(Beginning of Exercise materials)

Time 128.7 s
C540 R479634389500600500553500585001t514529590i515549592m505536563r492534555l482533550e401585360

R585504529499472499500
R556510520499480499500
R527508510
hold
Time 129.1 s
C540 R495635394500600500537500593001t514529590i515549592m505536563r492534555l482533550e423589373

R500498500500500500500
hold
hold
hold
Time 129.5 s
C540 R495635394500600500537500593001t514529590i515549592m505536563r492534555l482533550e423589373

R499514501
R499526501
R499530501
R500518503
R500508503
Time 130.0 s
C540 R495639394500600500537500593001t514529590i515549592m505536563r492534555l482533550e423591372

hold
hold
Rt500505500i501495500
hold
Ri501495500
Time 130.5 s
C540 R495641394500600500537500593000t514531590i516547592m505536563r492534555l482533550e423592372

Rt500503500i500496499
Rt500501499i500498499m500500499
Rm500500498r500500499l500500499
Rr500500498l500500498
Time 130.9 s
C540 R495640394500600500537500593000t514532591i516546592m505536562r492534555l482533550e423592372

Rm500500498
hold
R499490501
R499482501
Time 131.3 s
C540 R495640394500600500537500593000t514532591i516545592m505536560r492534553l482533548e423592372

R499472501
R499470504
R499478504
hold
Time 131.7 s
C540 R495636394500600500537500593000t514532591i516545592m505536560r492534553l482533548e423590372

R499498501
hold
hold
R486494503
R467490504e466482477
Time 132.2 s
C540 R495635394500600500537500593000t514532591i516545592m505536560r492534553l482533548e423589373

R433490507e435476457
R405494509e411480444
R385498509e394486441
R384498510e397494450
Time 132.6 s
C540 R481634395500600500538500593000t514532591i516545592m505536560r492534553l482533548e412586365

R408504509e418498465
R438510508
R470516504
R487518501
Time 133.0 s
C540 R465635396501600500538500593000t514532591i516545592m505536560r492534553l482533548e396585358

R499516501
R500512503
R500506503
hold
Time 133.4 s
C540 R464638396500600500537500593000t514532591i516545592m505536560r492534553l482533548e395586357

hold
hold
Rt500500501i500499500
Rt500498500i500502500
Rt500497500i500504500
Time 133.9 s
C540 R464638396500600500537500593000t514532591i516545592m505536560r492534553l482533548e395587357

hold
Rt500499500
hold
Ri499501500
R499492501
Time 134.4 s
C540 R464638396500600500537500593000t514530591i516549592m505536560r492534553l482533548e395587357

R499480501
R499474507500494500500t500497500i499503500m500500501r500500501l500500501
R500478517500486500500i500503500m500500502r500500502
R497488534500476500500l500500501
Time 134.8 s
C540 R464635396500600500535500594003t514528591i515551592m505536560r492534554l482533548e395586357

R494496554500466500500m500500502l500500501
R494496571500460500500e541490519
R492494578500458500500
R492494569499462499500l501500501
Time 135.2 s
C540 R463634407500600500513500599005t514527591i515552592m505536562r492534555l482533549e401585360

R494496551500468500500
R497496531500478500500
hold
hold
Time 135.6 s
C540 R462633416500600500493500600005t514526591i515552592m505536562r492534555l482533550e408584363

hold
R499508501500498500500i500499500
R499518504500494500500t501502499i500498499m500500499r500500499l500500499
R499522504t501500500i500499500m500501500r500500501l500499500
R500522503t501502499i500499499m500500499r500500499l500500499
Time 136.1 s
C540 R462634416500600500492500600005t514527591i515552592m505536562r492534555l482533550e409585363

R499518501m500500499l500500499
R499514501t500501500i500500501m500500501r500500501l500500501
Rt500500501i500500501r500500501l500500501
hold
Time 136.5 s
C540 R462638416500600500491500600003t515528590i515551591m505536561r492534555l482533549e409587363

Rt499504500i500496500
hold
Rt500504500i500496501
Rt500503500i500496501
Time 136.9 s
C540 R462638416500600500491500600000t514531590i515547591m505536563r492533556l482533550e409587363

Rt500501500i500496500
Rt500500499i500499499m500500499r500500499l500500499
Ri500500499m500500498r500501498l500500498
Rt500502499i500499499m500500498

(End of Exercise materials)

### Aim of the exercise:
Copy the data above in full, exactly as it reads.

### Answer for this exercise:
Time 128.7 s
C540 R479634389500600500553500585001t514529590i515549592m505536563r492534555l482533550e401585360

R585504529499472499500
R556510520499480499500
R527508510
hold
Time 129.1 s
C540 R495635394500600500537500593001t514529590i515549592m505536563r492534555l482533550e423589373

R500498500500500500500
hold
hold
hold
Time 129.5 s
C540 R495635394500600500537500593001t514529590i515549592m505536563r492534555l482533550e423589373

R499514501
R499526501
R499530501
R500518503
R500508503
Time 130.0 s
C540 R495639394500600500537500593001t514529590i515549592m505536563r492534555l482533550e423591372

hold
hold
Rt500505500i501495500
hold
Ri501495500
Time 130.5 s
C540 R495641394500600500537500593000t514531590i516547592m505536563r492534555l482533550e423592372

Rt500503500i500496499
Rt500501499i500498499m500500499
Rm500500498r500500499l500500499
Rr500500498l500500498
Time 130.9 s
C540 R495640394500600500537500593000t514532591i516546592m505536562r492534555l482533550e423592372

Rm500500498
hold
R499490501
R499482501
Time 131.3 s
C540 R495640394500600500537500593000t514532591i516545592m505536560r492534553l482533548e423592372

R499472501
R499470504
R499478504
hold
Time 131.7 s
C540 R495636394500600500537500593000t514532591i516545592m505536560r492534553l482533548e423590372

R499498501
hold
hold
R486494503
R467490504e466482477
Time 132.2 s
C540 R495635394500600500537500593000t514532591i516545592m505536560r492534553l482533548e423589373

R433490507e435476457
R405494509e411480444
R385498509e394486441
R384498510e397494450
Time 132.6 s
C540 R481634395500600500538500593000t514532591i516545592m505536560r492534553l482533548e412586365

R408504509e418498465
R438510508
R470516504
R487518501
Time 133.0 s
C540 R465635396501600500538500593000t514532591i516545592m505536560r492534553l482533548e396585358

R499516501
R500512503
R500506503
hold
Time 133.4 s
C540 R464638396500600500537500593000t514532591i516545592m505536560r492534553l482533548e395586357

hold
hold
Rt500500501i500499500
Rt500498500i500502500
Rt500497500i500504500
Time 133.9 s
C540 R464638396500600500537500593000t514532591i516545592m505536560r492534553l482533548e395587357

hold
Rt500499500
hold
Ri499501500
R499492501
Time 134.4 s
C540 R464638396500600500537500593000t514530591i516549592m505536560r492534553l482533548e395587357

R499480501
R499474507500494500500t500497500i499503500m500500501r500500501l500500501
R500478517500486500500i500503500m500500502r500500502
R497488534500476500500l500500501
Time 134.8 s
C540 R464635396500600500535500594003t514528591i515551592m505536560r492534554l482533548e395586357

R494496554500466500500m500500502l500500501
R494496571500460500500e541490519
R492494578500458500500
R492494569499462499500l501500501
Time 135.2 s
C540 R463634407500600500513500599005t514527591i515552592m505536562r492534555l482533549e401585360

R494496551500468500500
R497496531500478500500
hold
hold
Time 135.6 s
C540 R462633416500600500493500600005t514526591i515552592m505536562r492534555l482533550e408584363

hold
R499508501500498500500i500499500
R499518504500494500500t501502499i500498499m500500499r500500499l500500499
R499522504t501500500i500499500m500501500r500500501l500499500
R500522503t501502499i500499499m500500499r500500499l500500499
Time 136.1 s
C540 R462634416500600500492500600005t514527591i515552592m505536562r492534555l482533550e409585363

R499518501m500500499l500500499
R499514501t500501500i500500501m500500501r500500501l500500501
Rt500500501i500500501r500500501l500500501
hold
Time 136.5 s
C540 R462638416500600500491500600003t515528590i515551591m505536561r492534555l482533549e409587363

Rt499504500i500496500
hold
Rt500504500i500496501
Rt500503500i500496501
Time 136.9 s
C540 R462638416500600500491500600000t514531590i515547591m505536563r492533556l482533550e409587363

Rt500501500i500496500
Rt500500499i500499499m500500499r500500499l500500499
Ri500500499m500500498r500501498l500500498
Rt500502499i500499499m500500498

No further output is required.